En ese barrio han construido un centro que ofrece médico, odontólogo para la gente del barrio y fisioterapia a niños con discapacidad que hay muchos. Grabo varias atenciones y sesiones, comemos ahí y a la tarde doy un taller de RCP a los padres y madres del barrio. Tras la sesión cenamos cerca. Junto al parque vallado donde juegan los niños a fútbol, cerca de dos mercados callejeros enormes como laberintos. Hay muchas tiendas, muchas motos, mucha basura, son barrios algo deprimidos.
Al día siguiente al punto de la mañana vamos a un hospital de barrio y damos un taller a enfermeras de RCP. Comienzan con pocas ganas, pero se van dando cuenta que no saben tanto y lo hacemos amenos y resulta una sesión divertida. Les hacen entrega de unos diplomas aprovechando que se han juntado muchas y de ahí nos vamos a comer en una plaza cercana a un vegetariano, viene bien dar un poco de reposo al estómago de tanta fritanga. A la tarde recogemos a varias niñas con discapacidad del plan 3000 que viven en caminos de tierra y alejadas. Viven en casas precarias y salen todas con las hijas en brazos y sonriendo. Es bonito verlas llegar al centro. Les grabo las terapias y el dentista. Norsud hace una labor increíble.
De ahí vamos a recoger las bicis, que parece están enteras y con todas las piezas (todos nos dicen que no dejemos las bicis sin estar encima supervisando, pero nos dan buenas referencias y a priori parece que bien, lo sabremos cuando reiniciemos la marcha en unos días).
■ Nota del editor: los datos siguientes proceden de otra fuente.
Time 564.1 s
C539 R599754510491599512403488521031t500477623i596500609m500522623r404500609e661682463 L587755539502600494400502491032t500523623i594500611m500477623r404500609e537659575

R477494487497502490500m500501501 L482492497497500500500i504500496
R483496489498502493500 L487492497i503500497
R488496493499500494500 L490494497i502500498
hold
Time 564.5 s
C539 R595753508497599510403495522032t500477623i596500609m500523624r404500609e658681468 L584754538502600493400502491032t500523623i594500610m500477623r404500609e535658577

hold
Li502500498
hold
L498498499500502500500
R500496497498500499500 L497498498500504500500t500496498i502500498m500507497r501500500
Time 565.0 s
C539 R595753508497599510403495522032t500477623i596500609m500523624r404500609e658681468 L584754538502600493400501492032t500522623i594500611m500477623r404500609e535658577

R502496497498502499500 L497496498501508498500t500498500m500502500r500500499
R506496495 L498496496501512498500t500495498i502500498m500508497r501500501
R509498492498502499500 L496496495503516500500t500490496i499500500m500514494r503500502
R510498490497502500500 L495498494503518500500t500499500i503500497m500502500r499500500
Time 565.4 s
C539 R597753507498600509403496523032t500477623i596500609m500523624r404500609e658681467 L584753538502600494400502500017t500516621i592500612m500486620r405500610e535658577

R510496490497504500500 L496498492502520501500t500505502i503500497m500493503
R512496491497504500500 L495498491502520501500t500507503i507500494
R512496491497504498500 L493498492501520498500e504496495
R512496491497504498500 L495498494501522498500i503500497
Después de recoger las bicis nos llevan al hotel y ahí despedimos sietes días intensos de actividades donde además de los talleres hemos conseguido dos incubadoras, dos doplers y dos glucometer, con lo que ha sido satisfactorio. Por no hablar de que sentimos que regresaremos y de que estamos hablando para hacer una pequeña acción con el tema del agua a corto plazo.
Nos vamos al hotel y preparamos las mochilas porque al día siguiente nos vamos a la selva tres días.